The alleged disqualification of respondent judges arises from their ownership of lands in respondent irrigation district, which public corporation, as will be noted from the statement of facts contained in our former opinion, is not a party to the action. It is also to be observed that, as stated in the same place, an application for leave to file an amended and supplemental complaint making it a party has been denied by one of respondent judges. This situation meets us at the threshold of any investigation of the question whether respondents are disqualified. Is there any theory upon which the point as to their alleged disqualification may be considered, there being no party to the action in whose welfare or in whose property they have an interest? It appears to us that there is not. To reach a contrary conclusion involves two things: First, it must be determined that respondent court erred in refusing to permit the irrigation district to be made a party; second, we must hold that the error can be reviewed and corrected in this proceeding. As to the second question, laying the first aside, it is the general rule that the writ of prohibition may not be employed for the purpose of reviewing errors of an inferior tribunal, as the purpose of the writ is to prohibit threatened action and not to correct action which is already complete. Traffic Truck Sales Co. v. Justice's Court, 220 P. 306, 192 Cal. 377. It has often been determined, it is true, that where the right to prohibition exists the court will sometimes annul or set aside past orders which stand in the way of complete relief. For instance, it was said in Havemeyer v. Superior Court, 24 P. 121, 138, 84 Cal. 327, 394 (10 L. R. A. 627, 18 Am. St. Rep. 192):
" It [the writ] is primarily and principally preventive,— its office is to arrest proceedings; but when a case arises in which there are proceedings to be stayed or prevented, it will also annul such prior proceedings as may be necessary to make the remedy complete. The principle is that which prevails in equity. When there is jurisdiction, the court will afford complete relief."
Many and later cases might be cited to the same effect, but we know of none which will support the contention of petitioners here. Let us contrast the situation in this proceeding with that supposed in the quotation from the opinion in Havemeyer v. Superior Court. If we were to hold that the order of respondent court refusing leave to bring in the irrigation district as a party was erroneously made, we are asked to correct that error by deciding, in effect, that the new party shall be brought in, are sought to demean ourselves as if in fact it had been brought in, and are upon that foundation requested to declare that respondent judges are disqualified. While it is said in the quotation that the writ " is primarily and principally preventive," we are expected first, or primarily, upon petition for the writ, to administer a corrective, and thereafter, or secondarily, to administer the preventive purely as a resultant from the corrective. It is said, again, that
" When a case arises in which there are proceedings to be stayed or prevented, it [the writ] will also annul such prior proceedings as may be necessary to make the remedy complete."

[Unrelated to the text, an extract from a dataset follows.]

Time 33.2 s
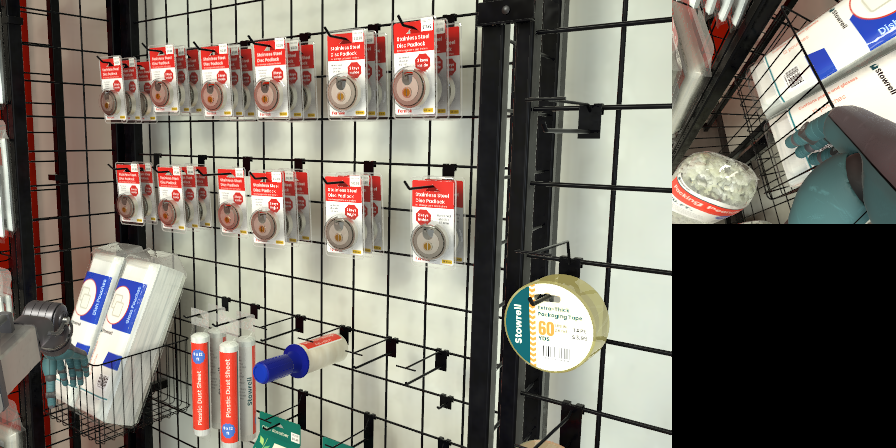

Here we are asked to annul a prior proceeding to the end that there may thereupon arise or be made apparent a proceeding to be stayed or prevented. We are not in the position of a court of equity, which, after having acquired jurisdiction, will afford complete relief; but it is insisted that we may award a preliminary corrective relief as a foundation for the acquisition of jurisdiction or power to afford the preventive relief which is the usual and ordinary purpose of the writ. We are satisfied that petitioner is not entitled to the ultimate relief which is sought.
The alternative writ of prohibition is vacated, and a peremptory writ is denied.
We concur: FINLAYSON, P. J.; CRAIG, J.